Enfin, la notion de parentalité, inconnue il y a à peine quelques années, occupe une place prédominante dans plusieurs articles. Ce néologisme, qui réfère à l’exercice de responsabilités de nature parentale, doit son apparition à l’émergence de différents modèles familiaux où d’autres que les parents légaux de l’enfant sont appelés à le prendre en charge sur une base quotidienne. Sur le plan étymologique, la parentalité se distingue donc de la parenté, notion qui se rattache à la filiation par laquelle l’enfant s’inscrit dans une ou plusieurs lignées. Si, depuis toujours, la parenté emporte la parentalité, il semble bien que le mouvement inverse tende à s’imposer, l’exercice de responsabilités parentales pouvant désormais justifier l’établissement d’un lien de filiation. Ce déplacement se perçoit à travers l’avènement de l’homoparenté où, comme l’expliquent Joyal et Tahon, le conjoint ou la conjointe du parent auprès de qui l’enfant évolue peut dorénavant aspirer au statut parental[5].

En fondant l’attribution de la parenté sur la parentalité, le législateur veut manifestement reconnaître et sanctionner l’implication de ceux et celles qui font office de figures parentales auprès de l’enfant. Cette façon de faire est de nature à susciter d’importants questionnements. La filiation n’est pas qu’un mécanisme porteur d’autorité parentale, elle comporte également une dimension identitaire, comme l’ont d’ailleurs démontré les recherches effectuées auprès des enfants adoptés (Verdier, 2000). Bien qu’elle ne soit jamais qu’un simple dérivé de l’engendrement, la filiation tend depuis toujours à s’en rapprocher. Toute dérogation à ce schéma n’est-elle pas de nature à accroître le risque d’une crise identitaire pour l’enfant?

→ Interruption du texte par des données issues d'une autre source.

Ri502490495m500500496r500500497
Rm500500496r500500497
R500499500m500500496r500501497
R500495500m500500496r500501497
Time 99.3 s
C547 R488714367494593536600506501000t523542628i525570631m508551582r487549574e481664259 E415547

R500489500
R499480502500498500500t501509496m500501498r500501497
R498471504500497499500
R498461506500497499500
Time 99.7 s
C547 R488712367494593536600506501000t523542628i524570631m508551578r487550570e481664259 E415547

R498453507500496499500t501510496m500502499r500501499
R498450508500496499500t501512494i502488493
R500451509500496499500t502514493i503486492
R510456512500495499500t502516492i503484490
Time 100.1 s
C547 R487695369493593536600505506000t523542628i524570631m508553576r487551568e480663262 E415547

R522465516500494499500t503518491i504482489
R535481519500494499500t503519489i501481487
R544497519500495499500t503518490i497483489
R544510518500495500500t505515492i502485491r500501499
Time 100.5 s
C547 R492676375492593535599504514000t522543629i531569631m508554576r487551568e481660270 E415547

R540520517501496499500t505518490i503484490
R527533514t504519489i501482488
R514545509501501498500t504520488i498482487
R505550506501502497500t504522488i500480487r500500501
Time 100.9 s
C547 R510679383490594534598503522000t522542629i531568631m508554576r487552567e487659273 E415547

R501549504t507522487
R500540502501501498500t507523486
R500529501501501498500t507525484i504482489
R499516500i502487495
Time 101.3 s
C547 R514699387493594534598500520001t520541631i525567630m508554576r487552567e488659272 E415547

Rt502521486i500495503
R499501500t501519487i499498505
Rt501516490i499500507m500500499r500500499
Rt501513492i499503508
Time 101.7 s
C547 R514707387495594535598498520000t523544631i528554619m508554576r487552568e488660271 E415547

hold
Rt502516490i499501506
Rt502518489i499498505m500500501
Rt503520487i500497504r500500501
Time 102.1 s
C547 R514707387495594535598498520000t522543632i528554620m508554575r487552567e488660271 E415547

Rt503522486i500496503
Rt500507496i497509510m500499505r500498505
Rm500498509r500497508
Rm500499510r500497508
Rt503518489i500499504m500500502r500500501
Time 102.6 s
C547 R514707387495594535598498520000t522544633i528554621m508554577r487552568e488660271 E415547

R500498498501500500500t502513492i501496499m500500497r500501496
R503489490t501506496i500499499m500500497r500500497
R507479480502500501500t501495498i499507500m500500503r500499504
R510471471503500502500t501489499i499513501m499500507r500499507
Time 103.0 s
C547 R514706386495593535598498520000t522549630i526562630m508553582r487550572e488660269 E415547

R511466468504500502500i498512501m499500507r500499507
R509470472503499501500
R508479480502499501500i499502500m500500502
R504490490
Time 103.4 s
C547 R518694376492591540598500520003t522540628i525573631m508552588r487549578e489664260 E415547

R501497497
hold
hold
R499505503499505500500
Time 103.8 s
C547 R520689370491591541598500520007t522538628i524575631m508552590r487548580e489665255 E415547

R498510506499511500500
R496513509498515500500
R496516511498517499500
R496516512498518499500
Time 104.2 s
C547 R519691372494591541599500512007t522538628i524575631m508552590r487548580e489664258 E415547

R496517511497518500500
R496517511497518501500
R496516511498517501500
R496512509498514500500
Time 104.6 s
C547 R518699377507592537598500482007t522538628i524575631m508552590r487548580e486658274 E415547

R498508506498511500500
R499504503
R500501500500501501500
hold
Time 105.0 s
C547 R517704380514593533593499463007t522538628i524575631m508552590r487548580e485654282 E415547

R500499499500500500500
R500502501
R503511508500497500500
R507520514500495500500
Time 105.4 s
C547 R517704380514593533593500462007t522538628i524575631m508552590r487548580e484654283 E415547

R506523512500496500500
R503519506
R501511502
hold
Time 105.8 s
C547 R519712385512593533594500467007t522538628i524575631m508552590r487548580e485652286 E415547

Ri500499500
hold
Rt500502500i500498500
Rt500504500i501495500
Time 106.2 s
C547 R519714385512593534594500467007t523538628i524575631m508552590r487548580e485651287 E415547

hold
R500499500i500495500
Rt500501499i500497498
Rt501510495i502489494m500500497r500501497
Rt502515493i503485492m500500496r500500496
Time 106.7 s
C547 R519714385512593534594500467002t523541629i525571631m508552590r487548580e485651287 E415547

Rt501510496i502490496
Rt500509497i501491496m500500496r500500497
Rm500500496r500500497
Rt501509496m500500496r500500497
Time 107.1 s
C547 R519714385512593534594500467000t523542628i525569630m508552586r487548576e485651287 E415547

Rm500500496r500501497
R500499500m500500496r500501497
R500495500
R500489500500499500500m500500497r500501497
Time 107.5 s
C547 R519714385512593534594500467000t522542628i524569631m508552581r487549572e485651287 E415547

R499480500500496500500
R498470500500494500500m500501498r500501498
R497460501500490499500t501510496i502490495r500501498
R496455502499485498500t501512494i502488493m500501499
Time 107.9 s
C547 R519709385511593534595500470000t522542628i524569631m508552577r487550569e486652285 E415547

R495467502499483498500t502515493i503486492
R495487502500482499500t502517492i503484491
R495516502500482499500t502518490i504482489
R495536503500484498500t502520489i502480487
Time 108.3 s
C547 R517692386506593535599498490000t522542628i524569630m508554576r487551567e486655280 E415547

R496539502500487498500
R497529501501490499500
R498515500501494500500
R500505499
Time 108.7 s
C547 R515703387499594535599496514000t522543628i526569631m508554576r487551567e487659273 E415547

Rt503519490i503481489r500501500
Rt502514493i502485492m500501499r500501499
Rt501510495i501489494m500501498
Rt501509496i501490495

Comme l’explique Françoise Héritier, la filiation s’établit de tout temps « en référence au masculin et au féminin parce que ce sont des hommes et des femmes qui font des enfants dans une suite ininterrompue de générations » (Héritier, 1989). À la lumière de cette vérité implacable, comment ne pas appréhender les conséquences de l’homoparenté? Et que penser de la pluriparenté, telle que reconnue par un jugement de la Cour d’appel de l’Ontario rendu en janvier 2007[6]? Aux termes de cette décision, un enfant s’est vu reconnaître trois parents légaux, soit le donneur, la mère et la conjointe de cette dernière. Et rien dans la décision judiciaire ne permet de limiter le nombre de parents à trois.

L’appréhension qui est la nôtre ne relève pas d’un quelconque dogmatisme; elle n’est fondée que sur la défense du meilleur intérêt de l’enfant. Or, cet intérêt doit être évalué en fonction du contexte social dans lequel il évolue et non sur la base de conceptions sociales qui appartiennent à d’autres cultures ou d’autres époques. S’il est possible qu’une société se dote d’un autre système de filiation, « ce ne peut être qu’à la suite d’un lent changement collectif de représentations, changement auquel le droit peut contribuer, mais qu’il peut difficilement susciter » (Héritier, 1989).

Si, plutôt que d’agir sur la parenté et la filiation, le législateur québécois était intervenu sur la parentalité, il aurait non seulement permis aux personnes qui remplissent un rôle parental auprès de l’enfant d’exercer leurs responsabilités, peu importe leur orientation sexuelle et leur nombre, mais il aurait du même coup jeté les premiers jalons d’une légitimation sociale de nouveaux modèles parentaux.